Xavier Bettel: Concernant les Lux Leaks, je le répète, un procès a lieu actuellement et je refuse de m'en mêler. En tant que Premier ministre, je respecte avant tout notre code pénal. Quant au statut de lanceur d'alerte, je rappelle que le ministre de la Justice, Félix Braz, est actuellement en train d'examiner une modification de la loi que nous avons au Luxembourg sur les lanceurs d'alerte. Non seulement, elle a le mérite d'exister et nous sommes un des rares pays à disposer d'une telle législation, mais encore travaillons-nous à son amélioration. Mais je dirais d'une manière générale que l'optimisation fiscale a été notre fonds de commerce pendant des années, un système qui marchait à fond et qui est légal et on savait bien y faire. Arrêtons de cracher sur notre passé, je suis content simplement aujourd'hui que l'on ne figure sur plus aucune liste noire ou grise et que la Place soit connue pour son savoir-faire en matière d'autres produits financiers.
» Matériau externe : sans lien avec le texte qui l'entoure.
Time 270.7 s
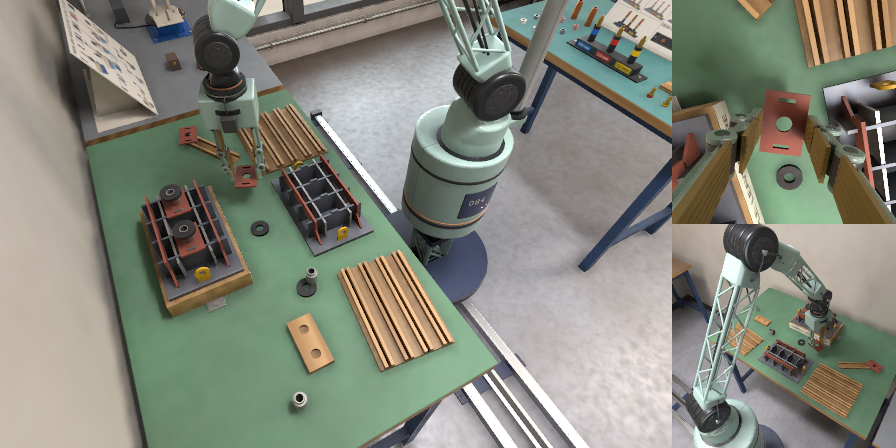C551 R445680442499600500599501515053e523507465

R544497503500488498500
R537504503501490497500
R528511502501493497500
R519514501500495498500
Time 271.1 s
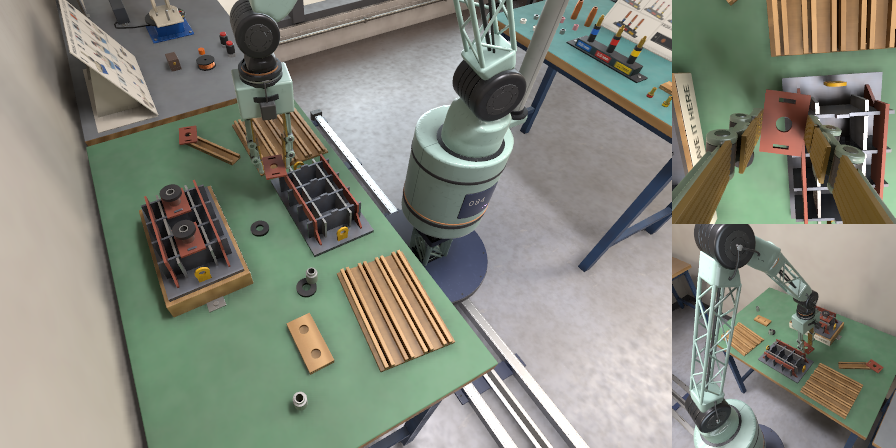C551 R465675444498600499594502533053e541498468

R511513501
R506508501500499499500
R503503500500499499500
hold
Le Quotidien: Du coup, pas de chapitre, nation branding dans la déclaration 2016?

Xavier Bettel: Concernant le nation branding, nous avons encore eu des ateliers il y a quelques semaines qui ont travaillé sur ce sujet. Et je crois sincèrement que ma déclaration, qui livrait un état de la Nation positif avec un chômage en baisse, une croissance en hausse et des finances publiques saines, est la meilleure publicité que je puisse faire pour le pays.

Le Quotidien: Passons sur la colère du patro nat pour choisir de conclure avec la Culture, un portefeuille que vous avez pris faute de candidats ou par réel intérêt, ou un peu des deux?

Xavier Bettel: Par passion! Regardez mon bureau (NDLR : une galerie de pop art)! Le ministère de la Culture n'est pas là pour imposer la culture, mais pour la soutenir. Dans cette société où on essaye de stigmatiser les différences, la culture est là où les différences font la richesse. Depuis que je suis ministre de la Culture, j'ai barré un mot de mon vocabulaire qui est le mot "moche". Je dis aujourd'hui qu'il y a des choses qui sont "plus complexes". La culture, c'est là où chacun doit pouvoir échanger avec l'autre dans le respect de la diversité. Il faut arrêter de croire que la culture c'est ce que j'aime et pas ce qu'aime l'autre. Ce qui est important, c'est l'éveil à la culture et commencer très tôt à l'école et peut-être même que certains parents qui ne s'y intéressaient pas, commenceront à le faire avec leurs enfants.